The Sheepeater were potentially subject to misidentification by the 1860s and 1870s, with the Cook-Folsom expedition and the Raynolds expedition describing horse-mounted Bannock-speaking Indians as Sheepeaters.

In 1870, Wind River Indian Reservation agent G.W. Fleming stated that Chief Washakie allowed a band of "Toorooreka" Sheepeaters to share in the annual annuity. This likely represents the period when the Wyoming Tukudika merged with the Washakie band of the Eastern Shoshone to reside on the Wind River Indian Reservation. Later anthropologists Are Hultkrantz and Demetri Shimkin reported that members of the Tukudika formed an enclave within the Trout Creek area near Fort Washakie.

Early Yellowstone National Park Superintendent Norris claimed that the Sheepeater were the only year-round residents of Yellowstone National Park. Writer Susan Hughes doubts that the Sheepeaters could have live year-round in the park due to snow levels. She also points out to the fact that Jones expedition guide Togote, a Tukudika who is namesake of Togwotee Pass, was only familiar with the southern portion of Yellowstone Park, as evidence that Sheepeaters didn't live year-round in Yellowstone. However, archaeological studies have shown that the Tukudika alternated between living in wickiups in the summer and rock caves in the winter; both types of dwelling have been documented within Yellowstone.

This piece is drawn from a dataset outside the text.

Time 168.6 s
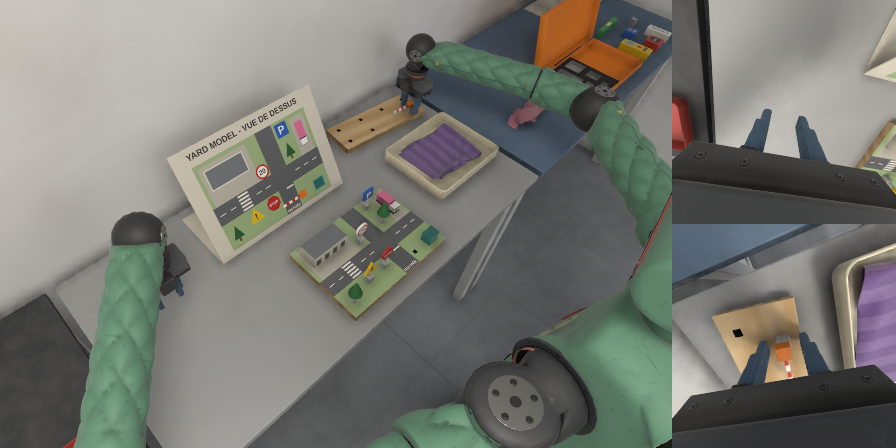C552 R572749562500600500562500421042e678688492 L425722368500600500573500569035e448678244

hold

Since Tukudika were aware migratory patterns of deer and elk and bighorn sheep, they likely migrated out of high elevations to spend winter at the mouth of mountain canyons where they spill out to the plains, or in the basins themselves. Some big game wintering areas, such as Sunlight Basin and the upper Wind River Valley, are nearly snow-free in winter. Other recent excavations have suggested that certain snow-free areas within the Wind River Range may have been used by Indians in mid-winter for up to 12,000 years.

==Technology==
The Tukudika are known for three innovations: the steatite or soapstone cooking pot, the corral trap for hunting bighorn sheep, and the sheep horn bow.

In the Wind River Range and Absaroka Ranges of Wyoming, Tukudika used a cooking pot carved out of soft soapstone. The pot could hold up to a gallon, and be placed directly in the fire. Because of the high-specific heat of soapstone, the pot could be pulled out of the fire and maintain boiling temperatures for some time. Tukudika quarries of soap stone were found in the Wind River Range.

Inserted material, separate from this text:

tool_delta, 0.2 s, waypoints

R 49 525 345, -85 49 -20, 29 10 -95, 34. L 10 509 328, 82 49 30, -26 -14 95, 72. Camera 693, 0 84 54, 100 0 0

Bighorn sheep corral traps relied on a deep understanding of bighorn sheep behavior. The Tukudika built traps in the Wind River Range and the Abaroka Range which were shaped in spirals (shaped something like a bighorn sheep horn) with the opening to the trap facing downhill. The traps were located on slopes near bighorn sheep summer range. Hunters would approach the sheep from above, then spook the animals downhill. Since sheep have an instinct to find security at high ground, the sheep would run downhill, then traverse the slope, before running uphill again. With luck, this movement of the animals would direct them straight into the mouth of a corral trap, usually constructed out of logs. The hunters would then spook the animals further into the narrowing part of the spiral trap, with the assistance of a ceremonial leader stationed in a pod along one of the corral walls. At the end of the trap, the sheep would run up a ramp into an elevated cattle-guard-like trap, with widely spaced timbers. They would fall off the timbers, with their feet hanging into air. Thus immobilized, the hunters would kill the sheep with clubs, spears, or projectiles. Some of these traps were used through the 1800s, with the remains still visible in the late 20th century. Tukudika also hunted sheep by driving them into deep drifts of spring snow.

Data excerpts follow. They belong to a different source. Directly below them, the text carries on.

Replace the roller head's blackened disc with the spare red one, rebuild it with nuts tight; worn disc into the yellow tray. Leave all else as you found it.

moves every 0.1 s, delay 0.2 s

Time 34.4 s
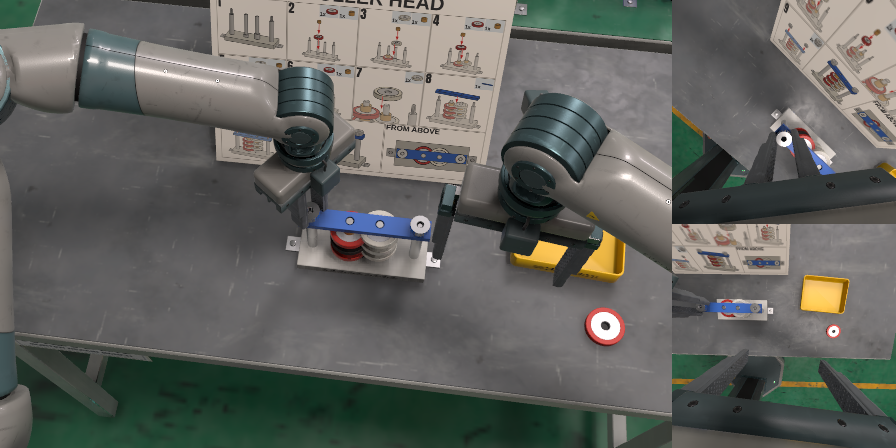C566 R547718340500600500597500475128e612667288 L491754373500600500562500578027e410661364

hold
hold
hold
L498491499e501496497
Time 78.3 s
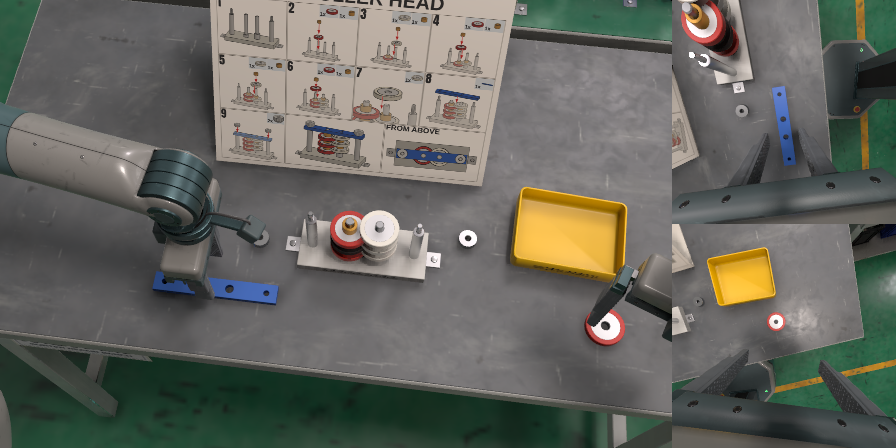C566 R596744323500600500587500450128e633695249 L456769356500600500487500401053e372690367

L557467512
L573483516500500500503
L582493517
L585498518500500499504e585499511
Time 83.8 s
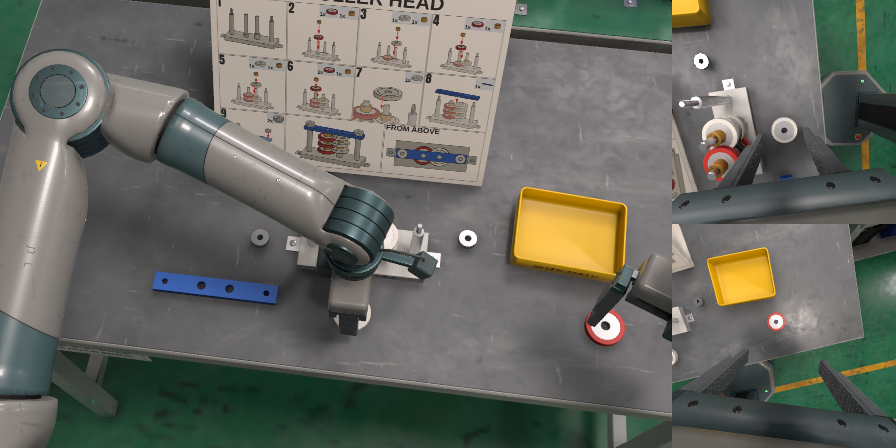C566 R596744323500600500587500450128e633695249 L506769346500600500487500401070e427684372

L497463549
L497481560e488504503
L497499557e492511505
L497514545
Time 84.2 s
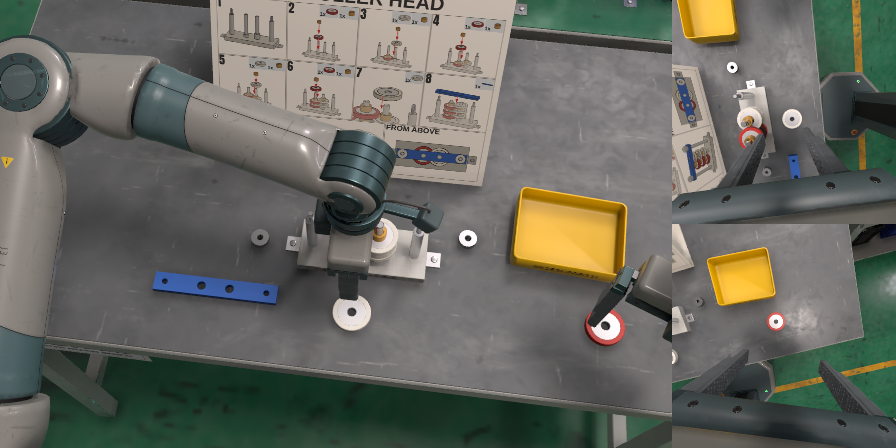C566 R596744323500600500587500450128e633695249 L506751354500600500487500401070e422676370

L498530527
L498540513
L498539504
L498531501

Shoshones in bighorn sheep habitat manufactured the sheephorn bow over a period of two to three months by boiling and straightening the spiral horn of the bighorn sheep. In geothermal areas, hot springs may have served to heat the horn. The horn would be shaped over time and backed with sinew. When completed, this bow was shorter but also much more powerful than bows made out of wood, boasting a pull strength of up to 70 pounds. Horn bows fetched a high price in trade value of five to ten horses. The bow is one of the most powerful bows created by indigenous people in North America.